Below deck, Queequeg tells Greenhorn that he is dying and asks that a coffin be built for him. Pip begins to sing a lament, in which Greenhorn joins in.

The storm now surrounds the Pequod. Ahab sings defiantly, whilst lightning bolts engulf the ship and the masts glow with St. Elmo's fire. Ahab demands that the men hold their posts, stating that the white flame is a sign from heaven to guide them to Moby Dick. This freshly inspires the crew, to Starbuck's dismay.

Scenes 4-7. Day Four: The next morning

The Pequod has weathered the storm. From afar, Gardiner, captain of the Rachel, another whaling vessel, pleads for help to search for his 12-year-old son who was lost in the storm. Ahab refuses. Pip replies to Gardiner of the Pequods own lost boy, then cuts himself. Ahab's clothes are stained with Pip's blood. Ahab orders the ship to sail on, leaving Gardiner behind. Ahab ponders the heartless God who devastates so many lives and baptizes his new harpoon with Pip's blood.

Below deck, Greenhorn sees Queequeg's newly built coffin and contemplates the state of the ship and crew.

On deck, Ahab and Starbuck look over the horizon.

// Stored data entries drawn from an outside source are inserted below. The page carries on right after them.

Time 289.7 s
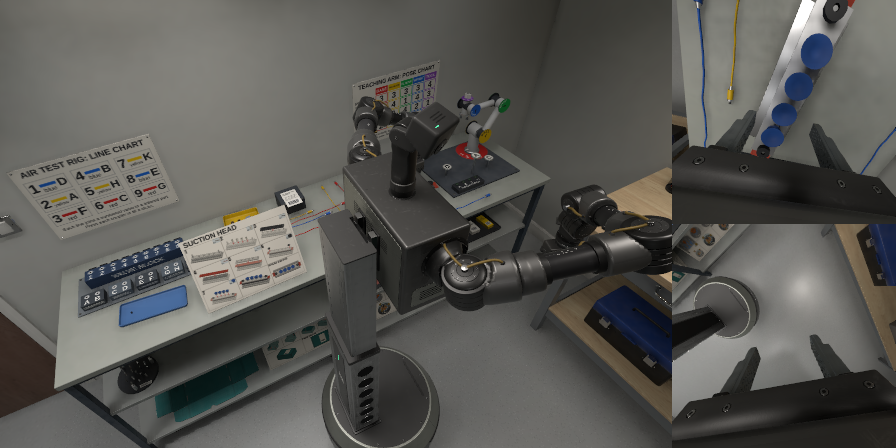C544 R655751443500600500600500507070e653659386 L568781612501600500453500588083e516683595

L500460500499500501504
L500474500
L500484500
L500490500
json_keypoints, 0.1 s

Ahab describes his forty years at sea and all that he has left behind, and asks to what purpose, which he cannot answer. He sees in Starbuck's eyes human decency, which touches him. Seizing the moment, Starbuck attempts to persuade Ahab that the ship should return to Nantucket, and the crew return to their families. Ahab seems about to relent, but then he sights Moby Dick on the horizon. In the ensuing excitement, the whale boats are lowered. Ahab looks again in Starbuck's eyes and orders him to remain on board. The crew affirms its loyalty to Ahab.

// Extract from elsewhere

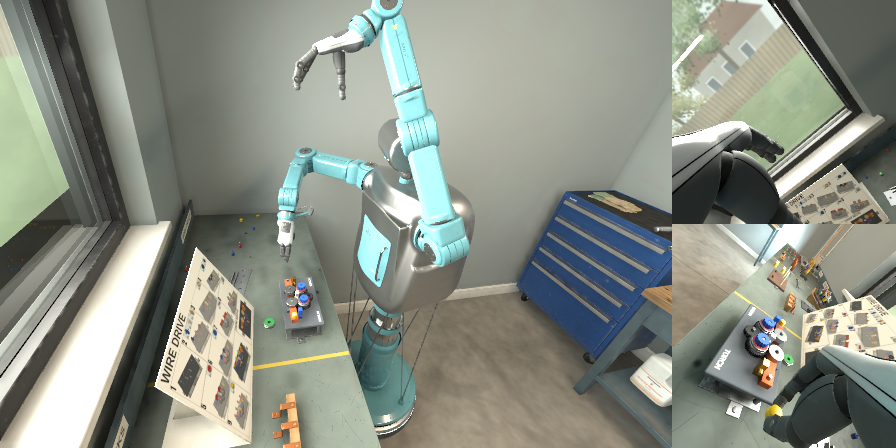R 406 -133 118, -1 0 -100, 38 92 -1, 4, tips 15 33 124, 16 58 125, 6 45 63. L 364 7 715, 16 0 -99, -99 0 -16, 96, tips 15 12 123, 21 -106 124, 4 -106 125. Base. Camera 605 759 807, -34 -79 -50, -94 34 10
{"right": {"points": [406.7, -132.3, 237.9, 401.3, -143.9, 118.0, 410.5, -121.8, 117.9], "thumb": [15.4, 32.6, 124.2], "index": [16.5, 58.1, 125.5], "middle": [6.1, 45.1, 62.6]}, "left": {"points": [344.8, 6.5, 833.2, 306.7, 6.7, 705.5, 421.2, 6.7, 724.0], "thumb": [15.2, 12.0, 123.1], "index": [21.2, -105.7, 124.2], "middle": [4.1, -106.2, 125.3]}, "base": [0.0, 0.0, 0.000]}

During the chase, Moby Dick destroys two whale boats in succession, drowning their crews. The whale then rams the Pequod, which sinks. The whale next attacks Ahab's whale boat. All but Ahab jump or fall off. Finally alone with the white whale, Ahab cries out and stabs at Moby Dick, before he is dragged down into the sea.

Epilogue: Many days later

Greenhorn floats on Queequeg's coffin, barely alive, singing Queequeg's prayer. Gardiner calls out, thinking that he has found his missing son. Instead, he realises that Ahab and all but one of the crew of the Pequod have drowned. Gardiner asks Greenhorn his name. Greenhorn replies: "Call me Ishmael."